Things are not looking good for Detective Inspector Judas Iscariot. Cursed with immortality by a vengeful and angry God, Judas finds himself in present day London and head of the secret occult crime division known as the Black Museum at Scotland Yard. It’s his job to keep London’s mysterious and macabre underworld under control. 

He’s on top of his caseload and everything seems fine, until one morning a pair of severed angel wings is delivered to the Black Museum and his world is turned inside out and upside down. Again.

It’s true that he is one of history’s most hated men, but he’s been given a second chance. It could also be his last. 

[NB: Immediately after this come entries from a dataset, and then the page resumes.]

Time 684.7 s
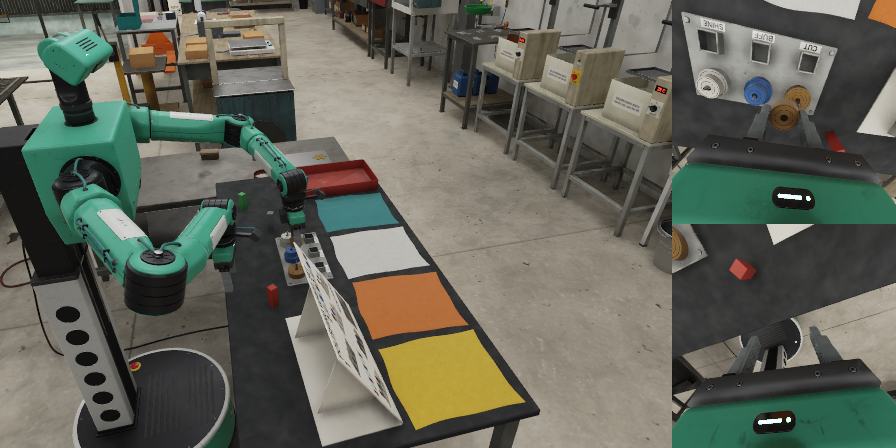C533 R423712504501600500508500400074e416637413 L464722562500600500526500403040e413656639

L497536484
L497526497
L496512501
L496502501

His investigation takes him on a journey through a city where angels work in pubs, pulling pints and delivering the post, along invisible pathways created by the ancient druids, to slave pits under construction sites, and on special trains that use Britain’s Ley lines as their tracks. Danger is everywhere, and characters from London’s evil past are queuing up to see him fall, but there are those who will fight his corner, too.WW2 Black Magicians, werewolves in U Boats, and the mysterious ‘10’ all want him dead, but If Judas can change – if he can help those that need it most and become a ‘Hero’ – then it’s just possible that he will finally be forgiven for the crime of all crimes, and finally find peace

Why did I buy ‘Judas The Hero’? Well, the publisher’s summary said “If you like Rivers of London, the Dresden Files and the Kings Watch, you will like this “, the reviews on GoodReads were mostly four or five stars, and the phraseDCI Judas Iscariot’ hooked me.

Why did I abandon it at 20%?

Mostly it was because of the writing. Some of the scenes were vividly written and pulled me into them completely, especially the ones where there was some action going on, but then the tone would change into the passive voice when the exposition of the plot or the backstory of a character was needed and all the colour leached out of the text. Then there were the proofreading errors – missing words that had to be guessed at to make sense of a paragraph and misspellings that shouldn’t have made it past the final edit. They distracted me like a scratch on a vinyl record. These were compounded by occasional glaring inconsistencies. For example, in the space of a few paragraphs, I was told that this team of ex-apostles working for John The Baptist are scary because they’re unkillable immortals and then I was told that they follow their crazy leader’s orders because disagreeing with him could be fatal. How can both of those things be true?

The first chapter read like the text version of a graphic novel. I could image the image of the U-Boat on the water at dawn: all the dramatic straight lines, presented in a sharply contrasting palette, heavy on blacks and reds and dark blues but with the orange of a sunrise and the yellow of a dingy for contrast. Unfortunately, the same chapter also characterised the Germans in World War II using the same simplistic clichés I remember from 1970s comic books.

The plot was original and I wanted to be convinced but little things nagged at me. For example, I liked the idea of the Second Fall in the Twenty-First Century, with more angels being kicked out of Heaven but I couldn’t see why they’d all want to come to live in England and especially in London.

It was when I met Judas Iscariot that I finally set the book aside. He’s the character the whole series hangs on and I found him unconvincing. Most of that was because the writing felt mechanical – like the bones of a first draft – a pencil sketch that needs colour to bring it to life – but some of it was because I couldn’t see in this man someone who had lived for more than two millennia and whose mind was first formed in Judea during the Roman occupation.

I know that the things that spoil this book for me won’t spoil it for others and I can see that there’s a lot of fun to be had with this series if you can relax and roll with it. I’m just too much of a pedant for that. I guess that’s my loss.